StartupsTechnologyVC/PE

Inversion Raises $44M Series A To Build Its Arc

Ray. Image: Inversion Space
Ray. Image: Inversion Space

Inversion, a California startup trying to crack space-based delivery with an autonomous reentry vehicle called Arc, announced a $44M Series A yesterday.

The round was led by Spark Capital and Adjacent, with investment from Lockheed Martin Ventures, Kindred Ventures, and Y Combinator, bringing the company’s total funding to $54M since 2021.

Anytime, anywhere: Inversion plans to use these funds to scale up its operations to deliver a full-scale reentry vehicle on orbit by 2026.

  • Workforce: Over the next year, the company plans to grow its headcount from about 30 employees to as many as 80.
  • Facilities: Inversion will invest in a new facility and headquarters where it will manufacture its Arc vehicles.
  • Tech: Ray, a 20-inch diameter subscale demonstrator for the Arc reentry vehicle, will test the capsule, the bus, the propulsion systems, and the parachutes Inversion is developing in-house.

In October, Inversion received FAA approval to launch and return Ray on SpaceX’s Transporter-12 rideshare later this year.
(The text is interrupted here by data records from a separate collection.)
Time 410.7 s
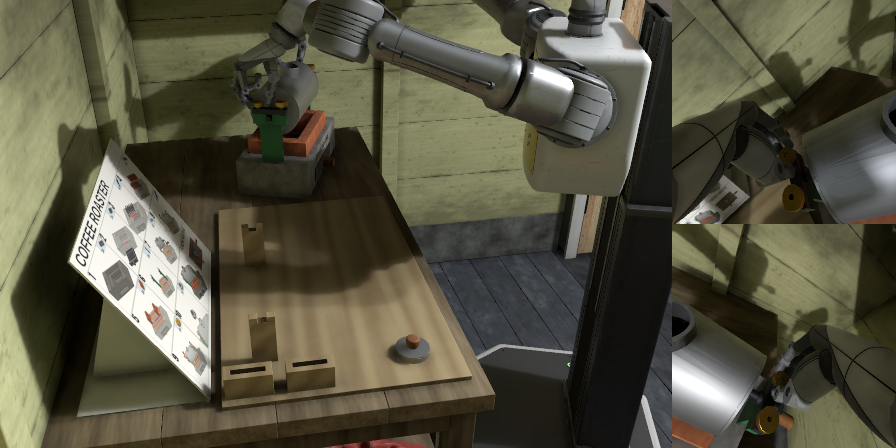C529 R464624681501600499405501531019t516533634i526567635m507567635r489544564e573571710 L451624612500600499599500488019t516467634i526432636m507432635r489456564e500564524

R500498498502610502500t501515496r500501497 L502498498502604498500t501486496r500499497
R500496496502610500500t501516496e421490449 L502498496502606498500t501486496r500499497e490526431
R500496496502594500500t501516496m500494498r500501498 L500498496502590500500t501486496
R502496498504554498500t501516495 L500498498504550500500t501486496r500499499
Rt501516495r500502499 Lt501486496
Last 62-mile delivery: Inversion isn’t the only company betting that the future of logistics is above the Karman Line. In the last few years, the DoD has invested over $200M—including a $71M AFRL/SpaceWERX STRATFI awarded to Inversion—to make the idea a reality, backing companies like Outpost, Sierra Space, Varda, Stoke Space, and SpaceX.
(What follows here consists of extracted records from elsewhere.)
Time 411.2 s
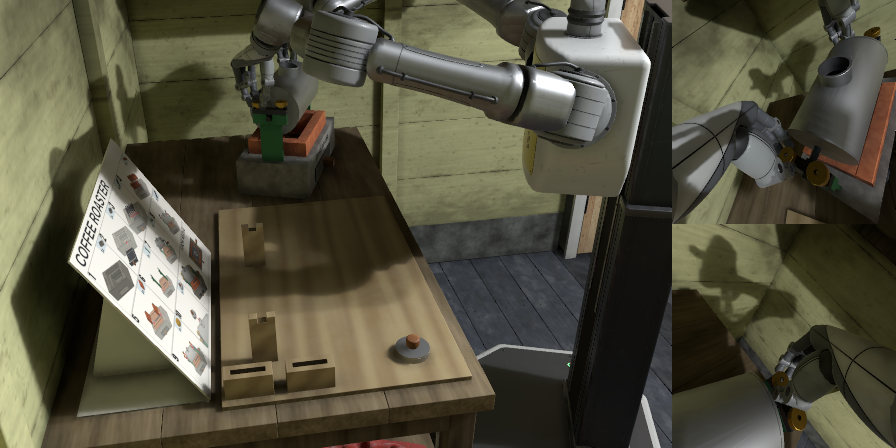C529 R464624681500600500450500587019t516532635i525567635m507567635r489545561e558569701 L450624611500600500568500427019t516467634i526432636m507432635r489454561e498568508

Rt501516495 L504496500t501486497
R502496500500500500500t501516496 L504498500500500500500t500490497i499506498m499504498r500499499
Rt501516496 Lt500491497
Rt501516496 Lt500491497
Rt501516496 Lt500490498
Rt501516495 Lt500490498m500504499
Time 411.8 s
For Inversion CEO Justin Fiaschetti, in-space delivery capabilities will drive a shift in national defense strategies. 

“Speed is critical to any national security group,” Fiaschetti told Payload. “Every single group is going to need to have their cargo stationed in orbit and have it able to be delivered in under an hour, both domestically and internationally. So from our perspective, that’s 1000s and 1000s of capsules.”